Regional-language creative is India’s most underused growth lever
Most brands still run English-first creative and translate as an afterthought. In a country that thinks in a dozen languages, that leaves the biggest audiences — and the best CPMs — on the table.
- Most of India consumes content in a language other than English.
- Translation is not localisation — the idea itself has to be built in-language.
- Regional inventory is often cheaper and less contested than English/Hindi.
- Start with one high-value language, build native creative, then scale.
Walk through any Indian city and the signage tells you the truth: people live, shop and scroll in their own language. Yet most brand campaigns are still conceived in English, approved in English, and only then handed to a translator. The result is creative that is technically correct and emotionally flat — a message that reaches the audience but never quite lands.
- 1st
- Language the audience actually thinks in
- ↓
- Often lower CPMs than English/Hindi inventory
- ↑
- Higher recall when the idea is native, not translated
Translation is not localisation
A translated tagline carries the words but drops the wordplay, the reference, the joke that would have made someone smile and remember. Real localisation starts earlier: the insight, the hook and the humour are built in the language from the first draft. Sometimes that means a completely different idea for each market — and that is the point. You are not selling the same ad in five languages; you are having the right conversation in each one.
Where the efficiency hides
- Regional digital and OOH inventory is frequently less contested — the same rupee buys more attention.
- Regional creators command real trust in their communities, often at a fraction of a national celebrity’s fee.
- Native creative earns organic shares that translated creative rarely does.
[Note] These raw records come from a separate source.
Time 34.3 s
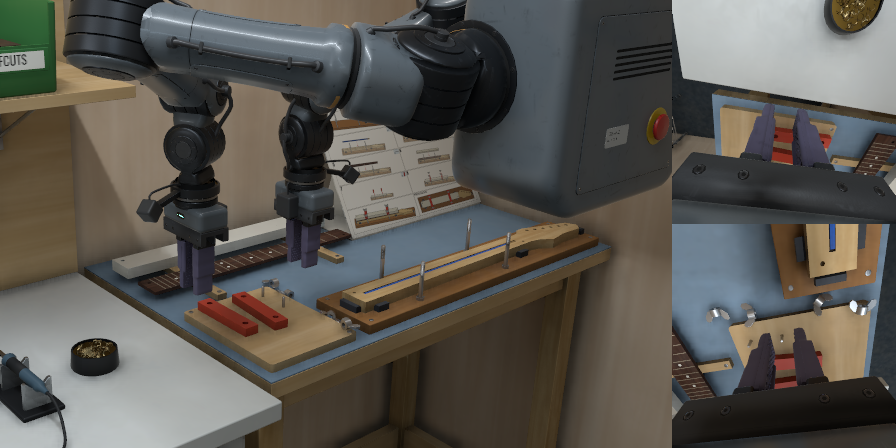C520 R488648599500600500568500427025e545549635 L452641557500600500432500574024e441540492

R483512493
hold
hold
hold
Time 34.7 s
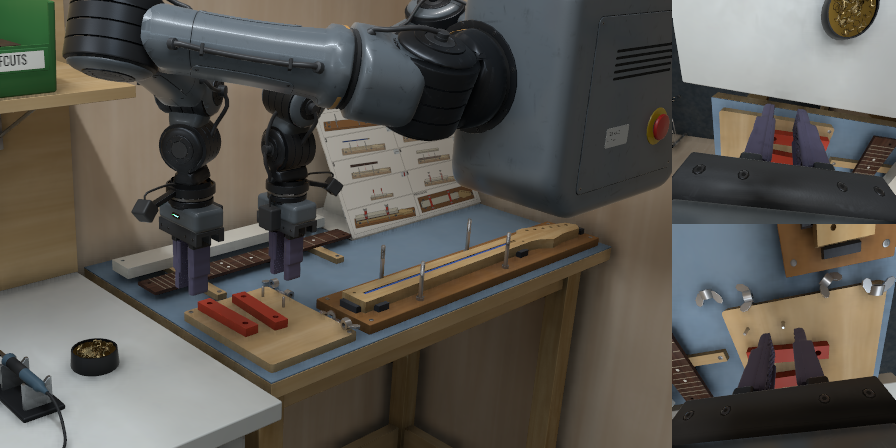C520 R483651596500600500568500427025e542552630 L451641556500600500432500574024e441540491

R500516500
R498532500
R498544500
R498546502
| Dimension | English-first, then translated | Vernacular-first (native) |
|---|---|---|
| The idea | One idea, reworded per market | The best idea for each market |
| Tone | Often stiff or literal | Natural, colloquial, shareable |
| Cultural references | Usually lost | Built in from the start |
| Media cost | Premium English/Hindi inventory | Often lower, less contested |
| Creator fit | National faces | Trusted regional voices |
| Typical outcome | Reaches, rarely resonates | Higher recall and organic reach |
“You do not win a market by shouting your message louder in a language it does not think in. You win by speaking first, in the language it dreams in.”
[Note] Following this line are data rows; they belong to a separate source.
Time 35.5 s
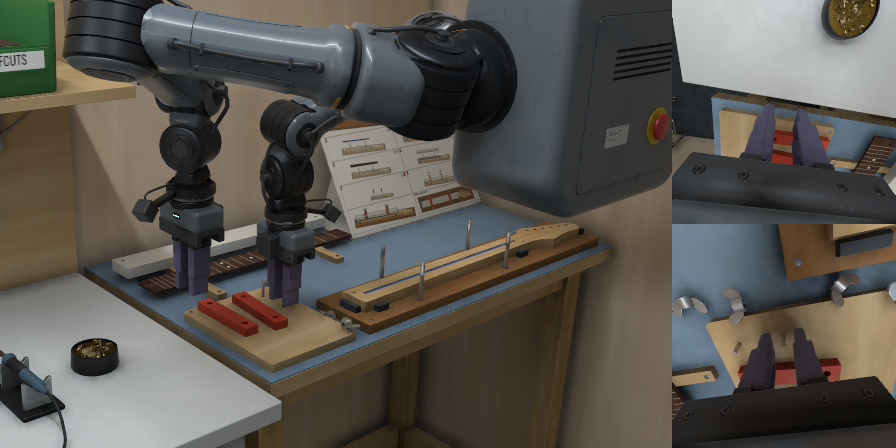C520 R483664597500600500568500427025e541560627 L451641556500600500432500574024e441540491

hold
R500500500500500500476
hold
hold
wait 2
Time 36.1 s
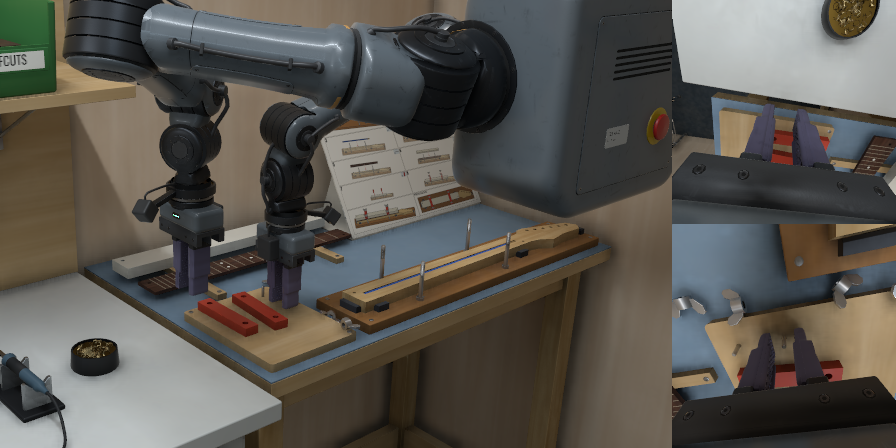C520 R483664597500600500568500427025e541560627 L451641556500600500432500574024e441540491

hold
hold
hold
A simple prioritisation model
You cannot do every language at once, and you should not try. Rank your target languages on three questions: where is demand already showing up, where is the media cost most favourable, and where do you have — or can find — credible creators to make native work. The language that scores well on all three is where you start. This keeps the first move small, measurable and defensible to a finance team that wants proof before scale.
- Demand signal: existing sales, search interest, or enquiries from that language region.
- Media efficiency: comparative CPMs and competition on regional inventory.
- Creative supply: creators and writers who can build native — not translated — work.
The mistakes that quietly waste the budget
- Machine-translating a national script and calling it localisation.
- Using the same national celebrity everywhere and losing regional trust.
- Running regional creative with no regional response channel to capture the demand.
- Judging a new-language test on week-one numbers instead of giving it a fair run.
How to start without boiling the ocean
Pick one high-value language where you already have demand, and build genuinely native creative for it — not a translation, an original. Measure it against your English/Hindi control on the metrics that matter: engaged reach, cost per qualified lead, and recall. When it wins, you have both the confidence and the template to scale to the next language. Do that a few times and regional stops being a checkbox and becomes your cheapest, most durable source of growth.